Under section 45(6) of the FOI Act, the Commissioner has discretion to adopt such procedures as are appropriate in all the circumstances of a case. In all circumstances, this Office aims to ensure that the approach adopted is fair, and seen to be fair, to all the parties concerned. In sum, I am satisfied that the applicant was on notice of all material issues of relevance to the review and was afforded an appropriate opportunity to make submissions.
Section 37(1) – Personal Information
Section 37(1) of the FOI Act provides that, subject to the other provisions of the section, an FOI body shall refuse a request if access to the record concerned would involve the disclosure of third party personal information. Personal information is defined in section 2 of the FOI Act as information about an identifiable individual that either (a) would in the ordinary course of events be known only to the individual or members of the family or friends of the individual, or (b) is held by an FOI body on the understanding that it would be treated by that body as confidential. Section 2 also details 14 specific categories of information which is personal without prejudice to the generality of the foregoing definition, including, but not limited to (i) information relating to the educational, medical, psychiatric or psychological history of the individual.

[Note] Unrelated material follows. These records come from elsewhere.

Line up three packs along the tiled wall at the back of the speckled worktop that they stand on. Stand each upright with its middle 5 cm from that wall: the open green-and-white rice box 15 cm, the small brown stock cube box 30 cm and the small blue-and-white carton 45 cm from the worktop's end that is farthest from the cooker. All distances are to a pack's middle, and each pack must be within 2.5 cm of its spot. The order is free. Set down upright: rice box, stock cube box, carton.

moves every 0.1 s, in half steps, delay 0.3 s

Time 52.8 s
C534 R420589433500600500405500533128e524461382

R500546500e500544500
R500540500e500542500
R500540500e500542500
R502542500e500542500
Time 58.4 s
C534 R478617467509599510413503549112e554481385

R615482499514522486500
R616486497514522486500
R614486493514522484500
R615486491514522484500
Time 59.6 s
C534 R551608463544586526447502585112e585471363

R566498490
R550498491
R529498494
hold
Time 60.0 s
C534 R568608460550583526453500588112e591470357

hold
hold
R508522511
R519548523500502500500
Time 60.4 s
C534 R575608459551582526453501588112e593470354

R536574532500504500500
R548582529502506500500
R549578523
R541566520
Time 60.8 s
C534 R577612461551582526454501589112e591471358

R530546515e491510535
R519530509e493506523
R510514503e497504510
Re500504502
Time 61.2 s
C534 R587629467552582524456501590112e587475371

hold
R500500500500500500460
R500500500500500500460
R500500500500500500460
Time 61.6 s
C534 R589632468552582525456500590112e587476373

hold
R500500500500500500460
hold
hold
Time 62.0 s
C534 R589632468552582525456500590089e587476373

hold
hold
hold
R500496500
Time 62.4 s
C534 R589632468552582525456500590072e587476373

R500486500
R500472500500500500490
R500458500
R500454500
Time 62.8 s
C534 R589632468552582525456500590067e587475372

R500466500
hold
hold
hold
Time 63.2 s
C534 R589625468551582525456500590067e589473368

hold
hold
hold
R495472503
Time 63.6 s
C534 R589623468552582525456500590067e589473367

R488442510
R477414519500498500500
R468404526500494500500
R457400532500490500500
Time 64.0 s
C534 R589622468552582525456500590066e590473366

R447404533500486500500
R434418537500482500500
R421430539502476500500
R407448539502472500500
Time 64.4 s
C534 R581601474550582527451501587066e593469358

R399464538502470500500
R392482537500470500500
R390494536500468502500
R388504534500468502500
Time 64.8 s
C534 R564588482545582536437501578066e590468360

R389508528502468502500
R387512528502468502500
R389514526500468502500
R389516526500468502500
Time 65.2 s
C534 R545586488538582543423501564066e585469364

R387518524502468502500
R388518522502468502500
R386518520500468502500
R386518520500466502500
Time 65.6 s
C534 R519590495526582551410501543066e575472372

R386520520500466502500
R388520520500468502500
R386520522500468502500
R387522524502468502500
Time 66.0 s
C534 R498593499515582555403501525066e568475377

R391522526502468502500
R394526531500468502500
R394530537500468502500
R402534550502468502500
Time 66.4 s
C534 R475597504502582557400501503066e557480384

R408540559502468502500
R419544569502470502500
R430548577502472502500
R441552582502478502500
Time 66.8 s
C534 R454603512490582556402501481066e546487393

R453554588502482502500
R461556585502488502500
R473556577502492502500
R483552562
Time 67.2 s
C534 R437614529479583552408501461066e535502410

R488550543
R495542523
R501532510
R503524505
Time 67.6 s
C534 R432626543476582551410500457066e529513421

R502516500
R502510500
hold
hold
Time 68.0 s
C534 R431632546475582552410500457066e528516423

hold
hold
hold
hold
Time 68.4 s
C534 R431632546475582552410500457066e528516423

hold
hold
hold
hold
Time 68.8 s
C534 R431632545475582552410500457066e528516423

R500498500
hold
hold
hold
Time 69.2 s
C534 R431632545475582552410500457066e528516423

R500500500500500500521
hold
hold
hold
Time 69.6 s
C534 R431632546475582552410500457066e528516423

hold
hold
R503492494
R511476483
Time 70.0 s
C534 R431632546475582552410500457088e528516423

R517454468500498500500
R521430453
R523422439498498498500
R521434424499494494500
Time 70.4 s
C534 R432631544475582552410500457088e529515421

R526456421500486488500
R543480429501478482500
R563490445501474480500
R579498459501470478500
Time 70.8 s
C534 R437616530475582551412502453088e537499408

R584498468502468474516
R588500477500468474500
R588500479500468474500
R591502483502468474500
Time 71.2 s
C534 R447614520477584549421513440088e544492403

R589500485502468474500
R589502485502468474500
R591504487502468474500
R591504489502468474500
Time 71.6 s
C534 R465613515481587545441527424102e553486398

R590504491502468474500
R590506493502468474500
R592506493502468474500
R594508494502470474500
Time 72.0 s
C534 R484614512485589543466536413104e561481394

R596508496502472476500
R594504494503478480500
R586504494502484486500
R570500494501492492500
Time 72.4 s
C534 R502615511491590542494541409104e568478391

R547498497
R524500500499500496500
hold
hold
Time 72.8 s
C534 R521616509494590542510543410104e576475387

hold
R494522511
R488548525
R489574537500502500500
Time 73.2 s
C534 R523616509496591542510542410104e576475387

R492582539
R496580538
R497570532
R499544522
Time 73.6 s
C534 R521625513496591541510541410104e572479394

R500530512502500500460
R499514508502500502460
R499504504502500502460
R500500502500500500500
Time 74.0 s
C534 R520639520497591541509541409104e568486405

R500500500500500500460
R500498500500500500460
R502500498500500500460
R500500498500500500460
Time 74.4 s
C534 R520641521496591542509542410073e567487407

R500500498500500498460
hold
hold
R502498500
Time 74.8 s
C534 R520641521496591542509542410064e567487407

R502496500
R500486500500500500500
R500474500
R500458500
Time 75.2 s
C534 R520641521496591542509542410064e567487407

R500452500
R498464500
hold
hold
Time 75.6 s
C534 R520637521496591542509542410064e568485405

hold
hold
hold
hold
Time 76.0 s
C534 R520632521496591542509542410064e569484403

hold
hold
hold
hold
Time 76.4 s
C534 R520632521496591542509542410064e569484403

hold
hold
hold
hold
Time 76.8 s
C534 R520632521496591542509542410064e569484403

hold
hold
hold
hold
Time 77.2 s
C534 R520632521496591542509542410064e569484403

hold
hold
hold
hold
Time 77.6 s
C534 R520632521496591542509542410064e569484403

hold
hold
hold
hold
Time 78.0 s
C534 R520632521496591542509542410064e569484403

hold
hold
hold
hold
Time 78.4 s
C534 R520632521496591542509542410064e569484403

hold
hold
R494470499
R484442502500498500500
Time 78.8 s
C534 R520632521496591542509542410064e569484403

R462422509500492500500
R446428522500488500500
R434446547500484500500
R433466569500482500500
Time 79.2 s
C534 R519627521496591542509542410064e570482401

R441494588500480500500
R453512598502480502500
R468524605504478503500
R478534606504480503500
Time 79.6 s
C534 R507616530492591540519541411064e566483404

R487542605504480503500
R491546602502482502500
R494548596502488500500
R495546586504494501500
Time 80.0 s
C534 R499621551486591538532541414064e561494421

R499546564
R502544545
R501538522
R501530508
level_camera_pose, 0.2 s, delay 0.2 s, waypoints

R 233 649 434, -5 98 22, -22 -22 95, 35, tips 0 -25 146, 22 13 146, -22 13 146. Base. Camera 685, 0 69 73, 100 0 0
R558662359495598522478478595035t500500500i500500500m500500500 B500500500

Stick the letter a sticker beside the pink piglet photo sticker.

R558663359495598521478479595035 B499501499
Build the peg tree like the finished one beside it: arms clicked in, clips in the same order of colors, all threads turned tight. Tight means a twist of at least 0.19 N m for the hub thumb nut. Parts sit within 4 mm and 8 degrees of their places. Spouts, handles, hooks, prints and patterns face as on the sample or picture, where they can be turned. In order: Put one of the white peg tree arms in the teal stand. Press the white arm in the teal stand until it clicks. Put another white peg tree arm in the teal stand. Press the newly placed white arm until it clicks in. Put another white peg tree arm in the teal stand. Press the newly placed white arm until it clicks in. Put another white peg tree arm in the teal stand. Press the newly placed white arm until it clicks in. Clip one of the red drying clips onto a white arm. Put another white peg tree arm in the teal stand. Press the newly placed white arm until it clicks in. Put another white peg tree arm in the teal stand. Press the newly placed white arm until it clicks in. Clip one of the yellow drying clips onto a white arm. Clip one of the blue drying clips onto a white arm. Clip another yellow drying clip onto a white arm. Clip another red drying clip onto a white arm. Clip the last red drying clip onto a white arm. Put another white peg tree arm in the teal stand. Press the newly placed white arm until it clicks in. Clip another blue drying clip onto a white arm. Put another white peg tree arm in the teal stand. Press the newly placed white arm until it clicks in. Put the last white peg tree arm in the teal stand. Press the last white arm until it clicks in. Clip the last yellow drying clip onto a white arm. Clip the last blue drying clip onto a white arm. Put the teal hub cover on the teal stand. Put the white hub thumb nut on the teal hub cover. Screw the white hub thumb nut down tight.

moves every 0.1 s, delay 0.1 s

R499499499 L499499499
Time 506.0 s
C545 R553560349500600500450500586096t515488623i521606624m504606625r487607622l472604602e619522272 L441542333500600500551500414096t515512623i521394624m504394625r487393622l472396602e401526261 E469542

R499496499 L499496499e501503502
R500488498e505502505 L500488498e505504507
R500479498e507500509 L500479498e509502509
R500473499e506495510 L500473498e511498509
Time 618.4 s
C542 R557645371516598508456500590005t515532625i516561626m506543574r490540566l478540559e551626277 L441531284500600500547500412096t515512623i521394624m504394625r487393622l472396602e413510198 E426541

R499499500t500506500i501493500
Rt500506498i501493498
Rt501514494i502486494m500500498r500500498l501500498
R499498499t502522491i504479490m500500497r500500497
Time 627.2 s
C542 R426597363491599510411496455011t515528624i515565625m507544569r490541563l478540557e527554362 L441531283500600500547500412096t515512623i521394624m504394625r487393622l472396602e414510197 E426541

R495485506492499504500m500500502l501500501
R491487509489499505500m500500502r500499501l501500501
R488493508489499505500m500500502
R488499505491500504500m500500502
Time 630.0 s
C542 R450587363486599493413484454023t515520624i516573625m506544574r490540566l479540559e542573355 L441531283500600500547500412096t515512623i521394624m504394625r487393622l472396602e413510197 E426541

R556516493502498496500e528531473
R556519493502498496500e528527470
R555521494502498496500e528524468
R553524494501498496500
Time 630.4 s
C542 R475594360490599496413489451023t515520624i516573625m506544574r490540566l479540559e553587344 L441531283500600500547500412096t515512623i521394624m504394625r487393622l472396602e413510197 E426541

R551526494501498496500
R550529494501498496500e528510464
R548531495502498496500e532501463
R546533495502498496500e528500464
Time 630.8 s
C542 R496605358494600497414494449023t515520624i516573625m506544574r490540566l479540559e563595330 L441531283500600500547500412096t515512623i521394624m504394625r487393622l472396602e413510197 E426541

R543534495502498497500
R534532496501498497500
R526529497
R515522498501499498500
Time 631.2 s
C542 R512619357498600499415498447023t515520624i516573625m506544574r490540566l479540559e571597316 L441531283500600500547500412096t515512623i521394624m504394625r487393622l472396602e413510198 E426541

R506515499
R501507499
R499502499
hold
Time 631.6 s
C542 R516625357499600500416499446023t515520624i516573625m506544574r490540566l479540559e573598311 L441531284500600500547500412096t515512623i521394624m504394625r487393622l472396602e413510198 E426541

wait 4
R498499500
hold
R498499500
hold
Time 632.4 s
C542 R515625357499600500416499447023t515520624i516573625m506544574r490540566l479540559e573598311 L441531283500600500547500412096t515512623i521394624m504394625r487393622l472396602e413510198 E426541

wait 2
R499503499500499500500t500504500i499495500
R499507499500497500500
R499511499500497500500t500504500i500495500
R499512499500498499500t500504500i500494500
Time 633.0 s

This does not apply where the information involved relates to an individual who has provided consent for their personal information to be released to the requester (section 37(2)(b) refers). However, section 37(7) provides that, notwithstanding section 37(2)(b), an FOI body shall refuse to grant a request if access to the record concerned would, in addition to involving the disclosure of personal information relating to the individual concerned, also involve the disclosure of personal information relating to an individual or individuals other than the requester and signatory (commonly known as joint personal information).
The information redacted across the records includes the name and references to the applicant’s mother. The records also include details of her medical condition and details of her interactions with staff within the service, this information has been released to the applicant. There is also small amounts of third-party personal information related to other individuals which has been redacted across the records this includes the name of another family member and the name and certain personal observations related to a medical professional employed who provided care to the applicant’s mother.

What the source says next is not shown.